A series of more recent cases has suggested industrial tribunals might take a different approach. These cases involved the transport and logistics company Linfox. Linfox had dismissed an employee who made racially derogatory and sexist comments on Facebook about several managers.

In the first instance, the Fair Work Commission decided the employee’s dismissal was harsh, unfair and unreasonable for a number of reasons. These included the male employee’s limited understanding about the privacy of Facebook communications, and also his long and satisfactory employment record. The single Commissioner also noted that the “nature of the milieu in which the remarks were made” is important, and that in this case, there was “much of the flavour of a conversation in a pub or cafe, although conducted in electronic format”.

On appeal, the Full Bench of the Commission upheld the original decision. But the Bench rejected the comparison between online and pub conversations, because online discussion can have a wider circulation, is easily forwarded on to others, and leaves a permanent record.
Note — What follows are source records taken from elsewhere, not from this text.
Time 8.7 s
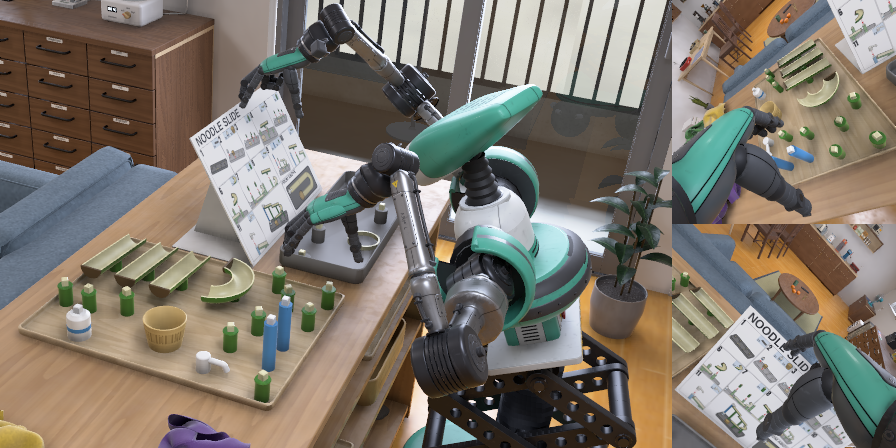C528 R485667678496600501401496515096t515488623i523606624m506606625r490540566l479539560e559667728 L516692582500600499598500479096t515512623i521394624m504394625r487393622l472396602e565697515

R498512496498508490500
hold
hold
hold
At the same time, though, the Commission said that given it was normal for people to discuss their work lives and the people in them, it was:

Mindful of the need not to impose unrealistic standards of behaviour and discourse about such matters or to ignore the realities of workplaces.

In mid December 2013, the Federal Court rejected Linfox’s appeal against this decision.

The original Commission decision appeared to rest heavily on the employees’ argument that because of his inexperience with social media, he believed his webpage was private. According to the Full Bench, such claims of ignorance “on the part of an older worker … might be viewed differently in the future”. As understanding of Facebook grows in the community, “ignorance may cease to hold much weight”.

Beyond the social media policy

This decision has also made clear, however, that a crucial consideration for tribunals will be whether the organisation has adopted and communicated a social media policy to employees.

The policy must inform staff what is appropriate, what is prohibited and what the consequences of misuse will be. It is not sufficient to have a detailed policy in place: an employer must have taken pains to acquaint employees with it.

The problem that remains however, is that individuals lack total control over private social media forums. Privacy settings constantly change, and it can be difficult controlling the behaviour of “friends” who may choose to share content. The only safe strategy for an employee even when off duty, therefore, may very well be not to engage in any discussion about work in any online forum.